Department of Information & Technology, SRM Institute of Science and Technology, Chennai, India.
J Med Syst. 2019 Mar 19;43(5):111. doi: 10.1007/s10916-019-1243-3.
The combination of big data and deep learning is a world-shattering technology that can make a great impact on any industry if used in a proper way. With the availability of large volume of health care datasets and progressions in deep learning techniques, systems are now well equipped in diagnosing many health problems. Utilizing the intensity of substantial historical information in electronic health record (EHR), we built up, a conventional predictive temporal model utilizing recurrent neural systems (RNN) like LSTM and connected to longitudinal time stepped EHR. Experience records were contribution to RNN to anticipate the analysis and prescription classes for a resulting visit during heart disappointment (e.g. diagnosis codes, drug codes or method codes). In this paper, we also investigated whether use of deep learning to model temporal relations among events in electronic health records (EHRs) would enhance the model performance in predicting initial diagnosis of heart failure (HF) compared to some of the traditional methods that disregard temporality. By examining these time stamped EHRs, we could recognize the associations between various diagnosis occasions and finally predicate when a patient is being analyzed for a disease. In any case, it is hard to access the current EHR data straightforwardly, since almost all data are sparse and not standardized. Along these lines, we proposed a robust model for prediction of heart failure. The fundamental commitment of this paper is to predict the failure of heart by means of a neural network model based on patient's electronic medicinal information. In order to, demonstrate the diagnosis events and prediction of heart failure, we used the medical concept vectors and the essential standards of a long short-term memory (LSTM) deep network model. The proposed LSTM model uses SiLU and tanh as activation function in the hidden layers and Softmax in output layer in the network. Bridgeout is used as a regularization technique for weight optimization throughout the network. Assessments subject to the real-time data exhibit the favorable effectiveness and feasibility of recommended model in the risk of heart failure prediction. The results showed improved accuracy in heart failure detection and the model performance is compared using the existing deep learning models. Enhanced prior detection could expose novel chances for deferring or anticipating movement to analysis of heart failure and diminish cost.
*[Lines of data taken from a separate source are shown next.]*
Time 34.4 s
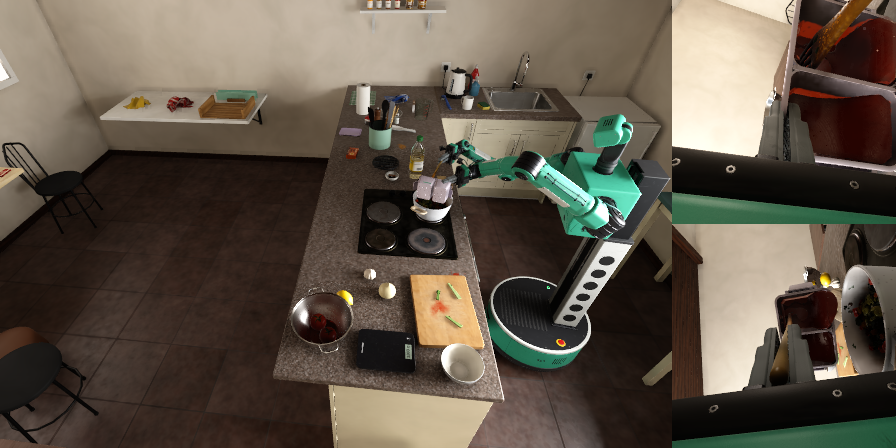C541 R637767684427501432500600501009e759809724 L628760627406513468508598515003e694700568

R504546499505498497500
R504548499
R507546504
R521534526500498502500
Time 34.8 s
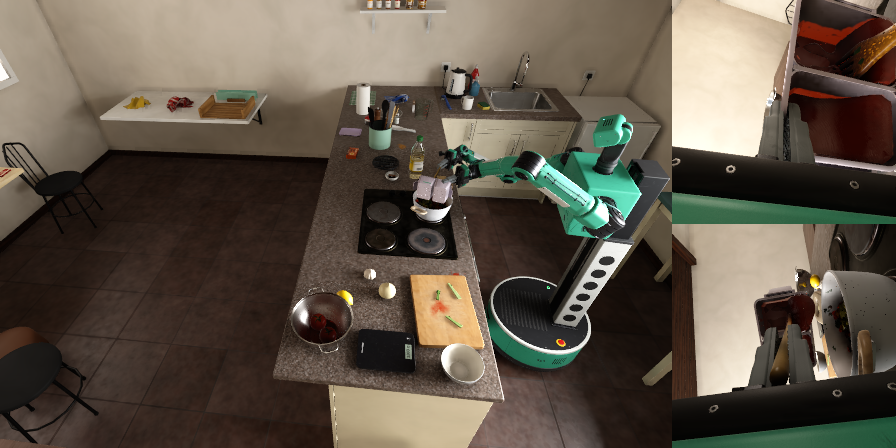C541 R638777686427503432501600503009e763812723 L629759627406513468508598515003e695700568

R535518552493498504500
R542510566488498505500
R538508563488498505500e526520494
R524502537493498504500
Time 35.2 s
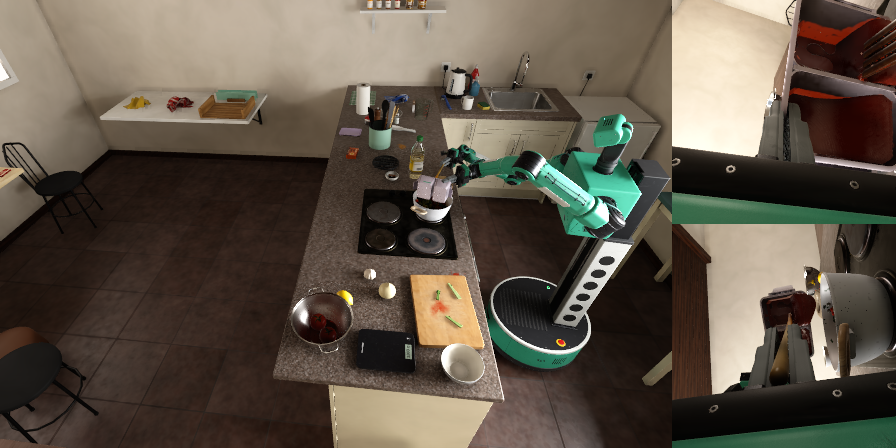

大数据和深度学习的结合是一项具有颠覆性的技术,如果使用得当,可以对任何行业产生重大影响。随着大量医疗保健数据集的可用性和深度学习技术的进步,现在系统已经能够很好地诊断许多健康问题。利用电子健康记录(EHR)中的大量历史信息强度,我们构建了一个利用递归神经网络(RNN)(如 LSTM)的传统预测时间模型,并将其连接到纵向时间步 EHR。经验记录被贡献给 RNN,以预测心力衰竭(例如诊断代码、药物代码或方法代码)就诊期间的分析和处方类别。在本文中,我们还研究了使用深度学习对电子健康记录(EHR)中的事件之间的时间关系进行建模是否会提高模型在预测心力衰竭(HF)初始诊断方面的性能,与一些忽略时间性的传统方法相比。通过检查这些带有时间戳的 EHR,我们可以识别各种诊断事件之间的关联,最终预测患者何时正在接受疾病分析。无论如何,直接访问当前的 EHR 数据是很困难的,因为几乎所有数据都是稀疏的,而且没有标准化。因此,我们提出了一种用于预测心力衰竭的稳健模型。本文的基本目标是通过基于患者电子医疗信息的神经网络模型来预测心力衰竭的失败。为了演示心力衰竭的诊断事件和预测,我们使用了医疗概念向量和长短期记忆(LSTM)深度网络模型的基本标准。所提出的 LSTM 模型在网络的隐藏层中使用 SiLU 和 tanh 作为激活函数,在输出层中使用 Softmax。Bridgeout 被用作整个网络中权重优化的正则化技术。基于实时数据的评估展示了所建议模型在心力衰竭预测风险中的良好有效性和可行性。结果表明,心力衰竭检测的准确性得到了提高,并且使用现有的深度学习模型对模型性能进行了比较。提前检测可以为推迟或预测心力衰竭分析的机会提供新的机会,并降低成本。